Windows Defender: This arrives with Windows 10 and where IT professionals used to scoff at the feature in years (and Windows versions) past, it’s gotten immensely better. And it’s free, which nobody can argue with. Simply keep your copy of Windows 10 updated via the Update setting regularly, even if it means chewing through dozens of previous updates, make sure you’re entirely up to date, and Windows Defender will do the rest. It’s bare bones, but it does prevent much of malware and exploits from slipping through, which is the first step to keeping your data secure.

Use an cloud email provider: This is where you can put larger companies’ R&D budget to use for your benefit. Some malware attacks come through email attachments and links to malicious websites. Apple’s iCloud, Google’s Gmail and Microsoft’s Office 365 presently channel a fair amount of time, energy, and funding into anti-spam and anti-malware and protection through their email systems.

Use Devices: Another means of using Apple and/or Google’s security budget to your end is to check emails on an iPhone, iPad, or Android-based device. Users can get their email through the email client of their choice on the device, and the security layers generally prevent spam and malware from slipping through and activating. Just remember to keep your devices updated (you can turn on auto updating to achieve this) and you’ll be good to go.

External Drives and Backup Services: Always have a backup. For the price of a $40 hard drive from Amazon, Best Buy or Fry’s, you can easily snag an external USB hard drive that you can then configure as a local backup drive in case things go south with your computer. For a variable subscription price per month, you can easily back up your data to services such as Dropbox, Box, Microsoft’s OneDrive, Apple’s iCloud, and Google Drive. Services back up your data throughout the day.

Erase hard drives when you’re done with them: More than anything, you don’t want your data hanging around on a hard drive once you’re done with the computer or device.
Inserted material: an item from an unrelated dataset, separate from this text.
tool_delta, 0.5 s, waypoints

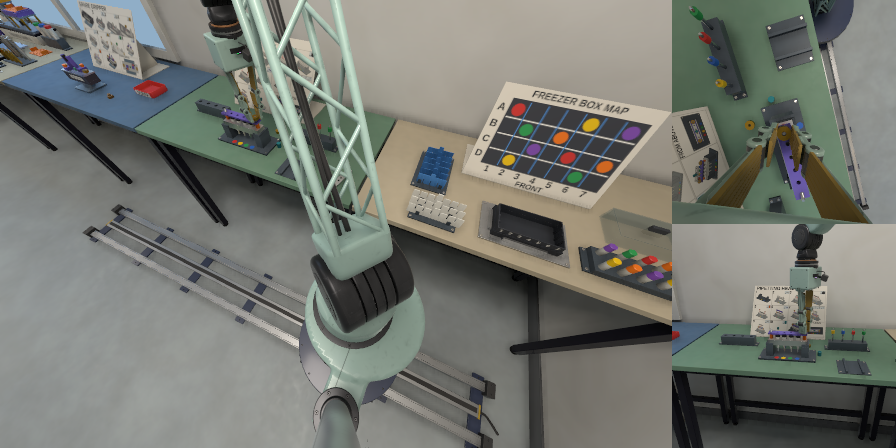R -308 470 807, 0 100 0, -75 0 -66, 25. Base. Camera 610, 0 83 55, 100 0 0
Darik’s Boot and Nuke (www.dban.org) effectively destroys all information from hard drives and makes that data as unrecoverable as humanly possible. The DBAN software is available for free for personal use, while the Blancco Drive Eraser (www.blancco.com) is intended for enterprise level use, supports more erasure standards, offers technical support, and is available as a free trial with the full product available at different price points.